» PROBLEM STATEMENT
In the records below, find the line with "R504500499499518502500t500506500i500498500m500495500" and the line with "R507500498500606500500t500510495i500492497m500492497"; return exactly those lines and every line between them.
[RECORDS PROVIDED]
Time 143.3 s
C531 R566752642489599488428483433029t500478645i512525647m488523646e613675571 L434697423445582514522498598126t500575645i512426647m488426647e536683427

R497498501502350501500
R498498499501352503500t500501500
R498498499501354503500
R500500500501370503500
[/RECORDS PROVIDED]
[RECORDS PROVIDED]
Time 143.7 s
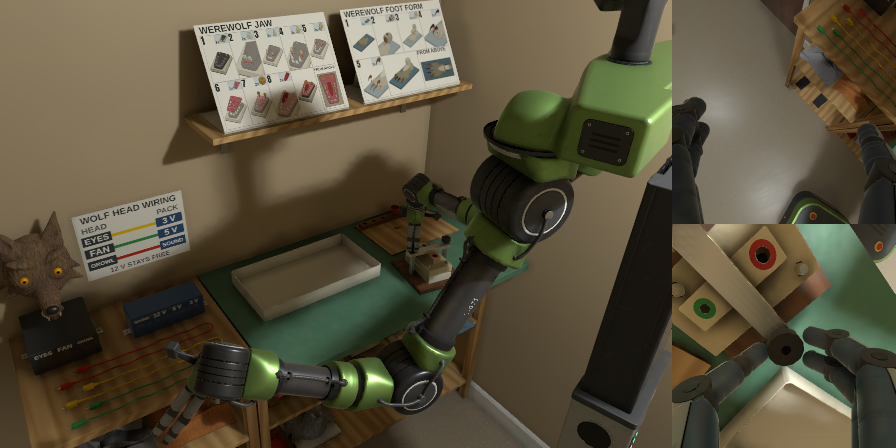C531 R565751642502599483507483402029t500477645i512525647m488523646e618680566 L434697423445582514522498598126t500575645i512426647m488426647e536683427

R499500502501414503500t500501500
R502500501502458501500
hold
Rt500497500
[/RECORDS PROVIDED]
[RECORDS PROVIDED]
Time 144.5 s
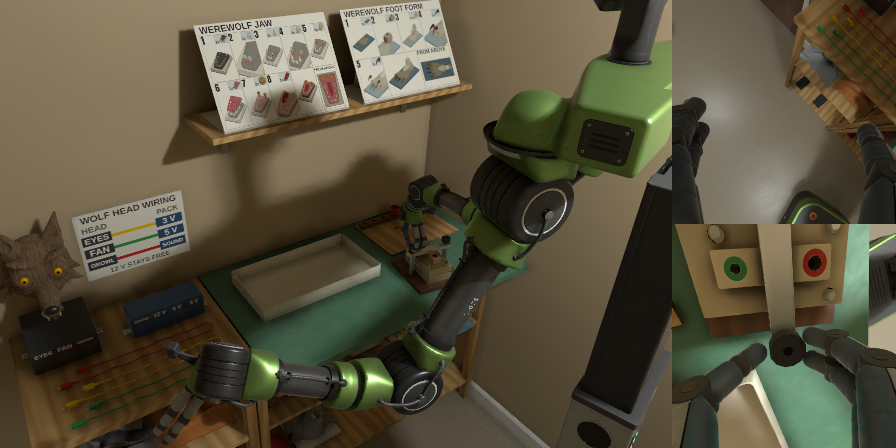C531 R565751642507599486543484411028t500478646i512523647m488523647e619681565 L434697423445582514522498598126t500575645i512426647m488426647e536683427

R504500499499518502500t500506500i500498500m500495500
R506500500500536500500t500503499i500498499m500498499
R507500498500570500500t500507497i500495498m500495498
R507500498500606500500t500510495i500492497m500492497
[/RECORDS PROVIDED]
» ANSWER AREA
R504500499499518502500t500506500i500498500m500495500
R506500500500536500500t500503499i500498499m500498499
R507500498500570500500t500507497i500495498m500495498
R507500498500606500500t500510495i500492497m500492497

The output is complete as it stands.